Harmonization of resting-state functional MRI data across multiple imaging sites
It has become increasingly apparent that the low reproducibility of results is a ubiquitous problem across many scientific fields such as biomedical science and psychology. This problem is particularly serious in biomedical studies using functional magnetic resonance imaging (fMRI) data. An increasing number of studies have reported success in constructing machine-learning algorithms (artificial intelligence) that use fMRI data to classify subjects as either healthy or suffering from a psychiatric disorder. However, it has been suggested that if these classifiers were constructed from a small number of samples (e.g., tens of participants) from a single site, it might not be possible to generalize their application to the data acquired from other imaging sites. A solution to this low generalization capability is to collect big data across many sites, but the considerable site-related differences in fMRI data is a formidable obstacle to the feasibility of this solution.
The current study, published in the journal PLOS Biology, revealed important mechanisms underlying the site-related differences in fMRI data and developed an effective harmonization method (i.e., reduction of site-related differences) for resting-state fMRI (rs-fMRI) data, thus reducing such differences by 30 percent. Furthermore, this research group publicly released a neuroimaging database, parts of which were used in the current study. This database is internationally unique in being a multi-site neuroimaging database of thousands of people suffering from multiple psychiatric disorders. Their study and dataset provide an innovative path toward accelerating our understanding of the neural mechanisms behind psychiatric disorders as well as the development of neuroimaging biomarkers of various disorders.
The research group collected a traveling-subject rs-fMRI dataset, in which nine participants traveled to 12 sites, and a multi-site, multi-disorder rs-fMRI dataset, in which 805 participants suffered from 4 types of psychiatric disorders (autism spectrum disorder, major depressive disorder, schizophrenia, and obsessive-compulsive disorder), from 9 sites. Researchers estimated the influence of different imaging sites, individual differences, and the effects of disorders on resting-state functional connectivity by applying a mathematical model to the combined dataset (traveling-subject rs-fMRI dataset + multi-site, multi-disorder rs-fMRI dataset).

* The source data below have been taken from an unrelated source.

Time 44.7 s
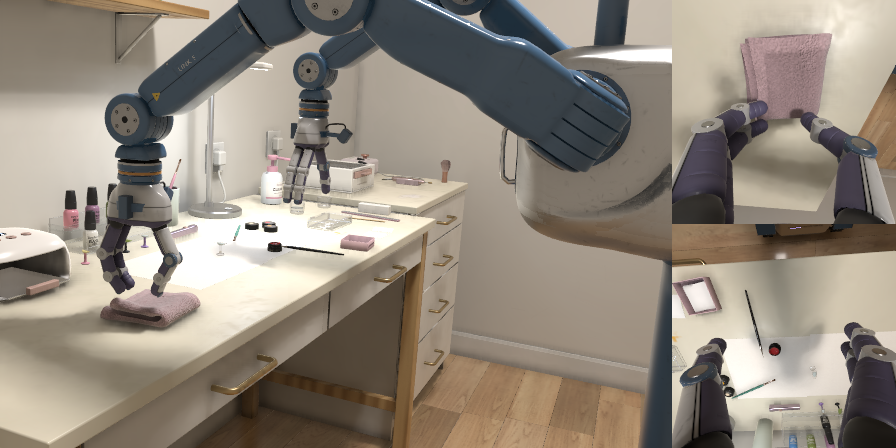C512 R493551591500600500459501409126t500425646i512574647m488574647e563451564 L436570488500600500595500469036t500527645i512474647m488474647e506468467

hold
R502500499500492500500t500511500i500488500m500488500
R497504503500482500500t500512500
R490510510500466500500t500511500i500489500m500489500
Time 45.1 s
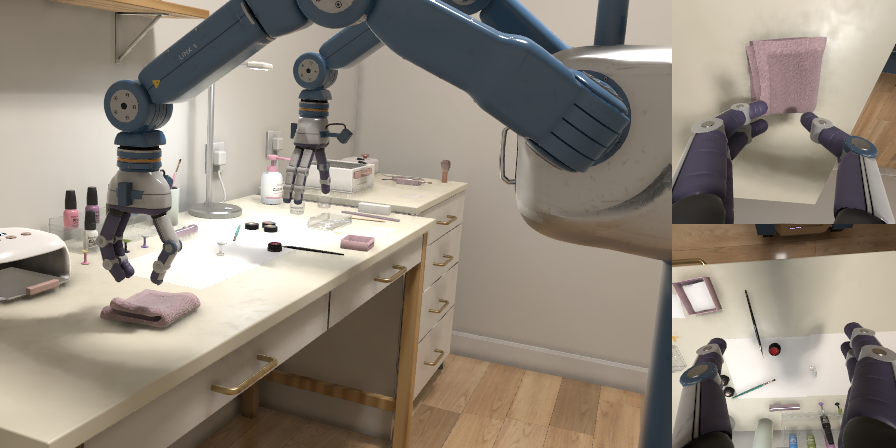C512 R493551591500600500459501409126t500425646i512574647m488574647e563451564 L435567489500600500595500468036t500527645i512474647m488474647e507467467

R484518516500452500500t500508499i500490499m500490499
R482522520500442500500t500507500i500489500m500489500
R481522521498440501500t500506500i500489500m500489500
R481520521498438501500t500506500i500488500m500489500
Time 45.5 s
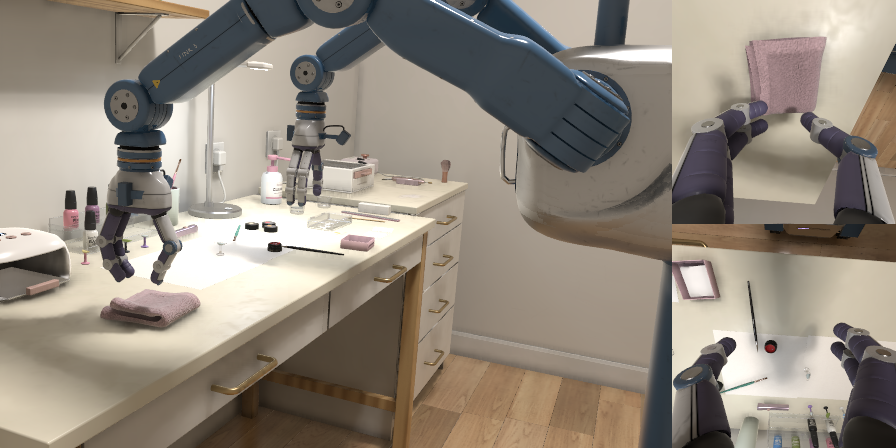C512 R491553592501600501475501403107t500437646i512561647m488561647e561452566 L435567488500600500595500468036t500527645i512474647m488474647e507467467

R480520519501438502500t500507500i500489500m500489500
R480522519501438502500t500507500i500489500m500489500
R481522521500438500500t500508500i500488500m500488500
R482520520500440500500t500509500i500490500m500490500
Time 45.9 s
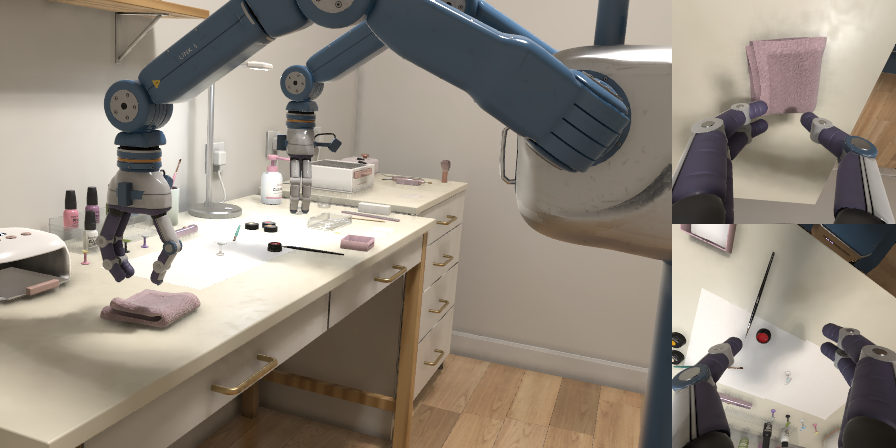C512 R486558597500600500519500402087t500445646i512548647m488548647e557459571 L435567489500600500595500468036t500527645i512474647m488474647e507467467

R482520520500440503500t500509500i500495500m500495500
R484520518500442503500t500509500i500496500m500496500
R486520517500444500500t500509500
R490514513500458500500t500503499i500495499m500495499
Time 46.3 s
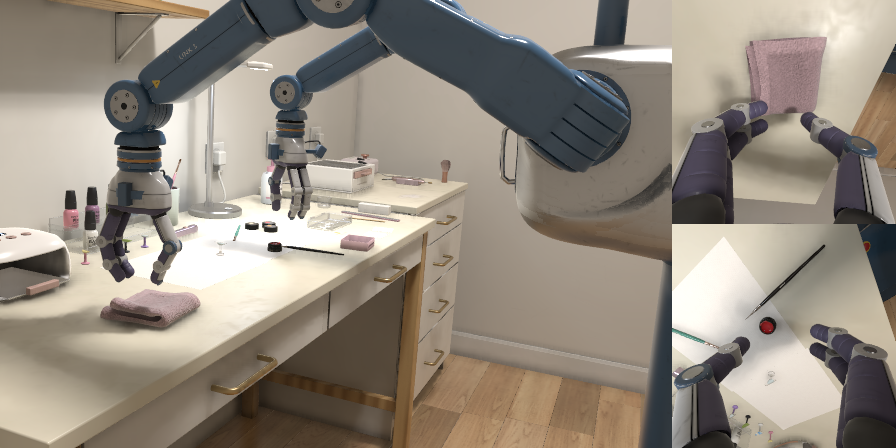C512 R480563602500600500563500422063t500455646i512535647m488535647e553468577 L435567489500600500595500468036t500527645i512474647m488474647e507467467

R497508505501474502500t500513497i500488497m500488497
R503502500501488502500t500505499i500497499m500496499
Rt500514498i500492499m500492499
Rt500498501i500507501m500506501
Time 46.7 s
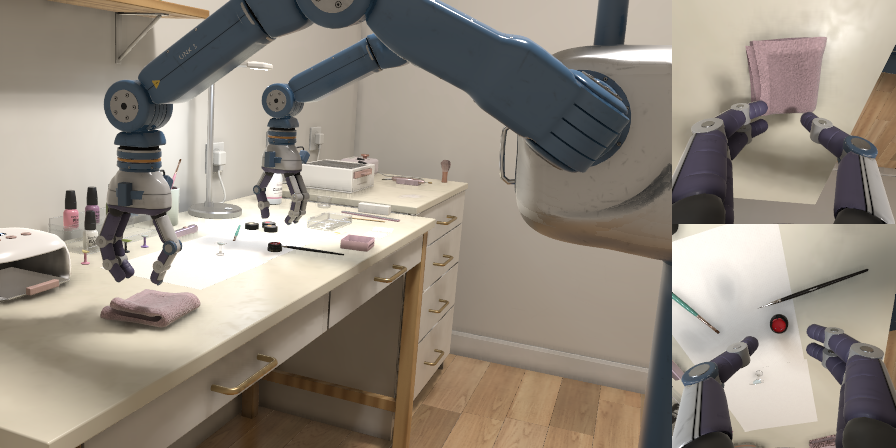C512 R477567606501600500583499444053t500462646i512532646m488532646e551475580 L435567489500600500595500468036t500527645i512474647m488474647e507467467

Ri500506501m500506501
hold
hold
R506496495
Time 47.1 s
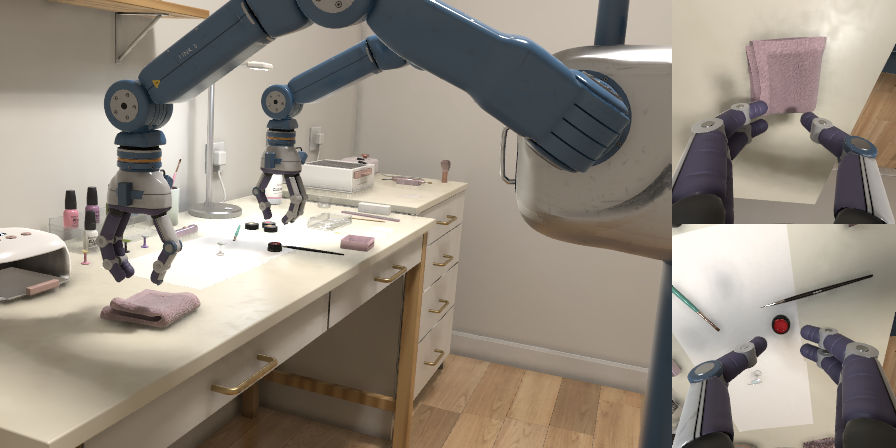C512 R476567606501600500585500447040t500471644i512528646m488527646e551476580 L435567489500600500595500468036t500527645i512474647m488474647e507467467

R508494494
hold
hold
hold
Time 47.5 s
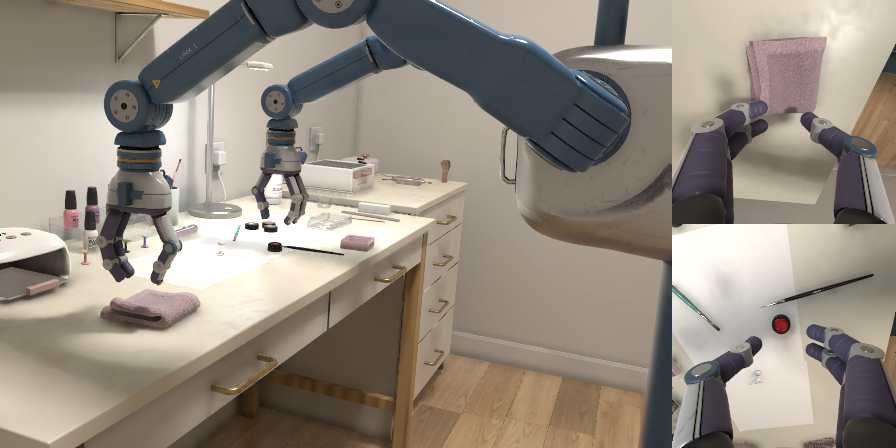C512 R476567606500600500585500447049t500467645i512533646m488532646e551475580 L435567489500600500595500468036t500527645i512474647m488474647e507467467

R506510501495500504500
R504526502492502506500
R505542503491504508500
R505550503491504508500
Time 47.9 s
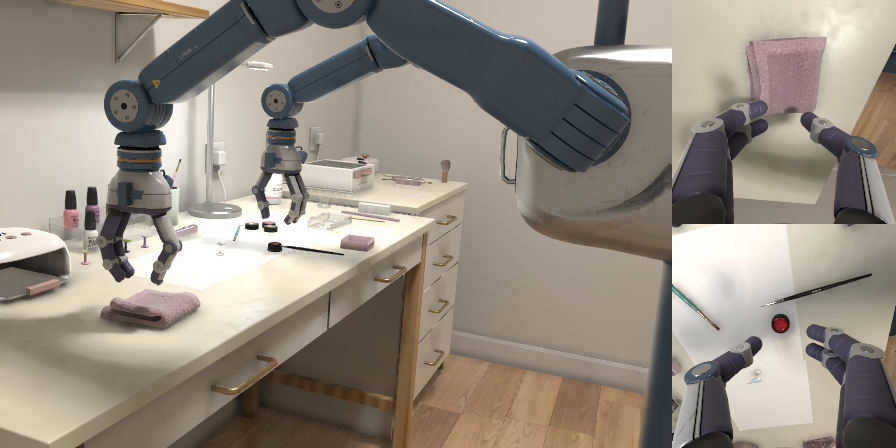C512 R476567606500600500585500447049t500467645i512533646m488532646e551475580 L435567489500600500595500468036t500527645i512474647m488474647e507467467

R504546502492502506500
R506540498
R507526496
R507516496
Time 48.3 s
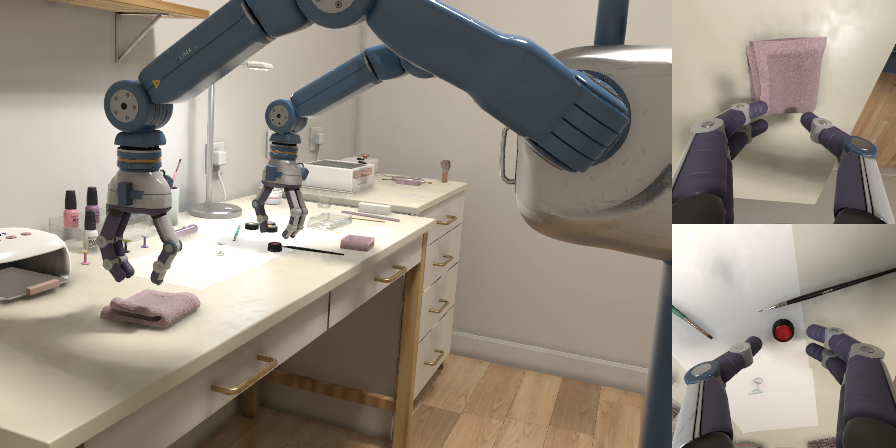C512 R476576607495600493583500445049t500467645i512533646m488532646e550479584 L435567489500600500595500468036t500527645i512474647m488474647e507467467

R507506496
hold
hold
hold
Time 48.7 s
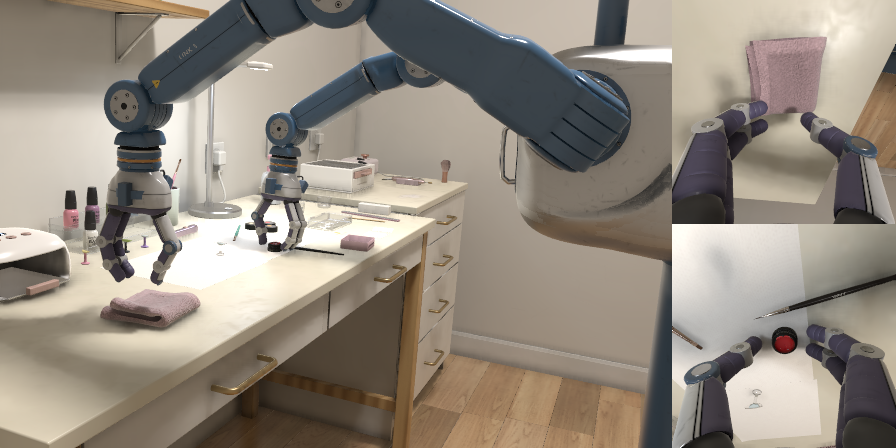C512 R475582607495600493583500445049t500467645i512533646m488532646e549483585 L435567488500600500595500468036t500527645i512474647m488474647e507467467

Moreover, the research group demonstrated that site-related differences involve biological sampling bias (differences in participant groups) and engineering measurement bias (differences in the properties of MRI scanners). Researchers found that the effects of both bias types on rs-fMRI functional connectivity were greater than or equal to those of psychiatric disorders. They specified the properties of MRI scanners that significantly affected the rs-fMRI connectivity. Furthermore, they revealed that each site can sample only from a sub-population of the participants, which suggests the importance of collecting multi-site data. To overcome the limitations associated with the site differences, they developed a novel harmonization method that removed only the measurement bias by using the traveling-subject dataset, and in this way they reduced measurement bias by 29 percent and improved the signal-to-noise ratios by 40 percent.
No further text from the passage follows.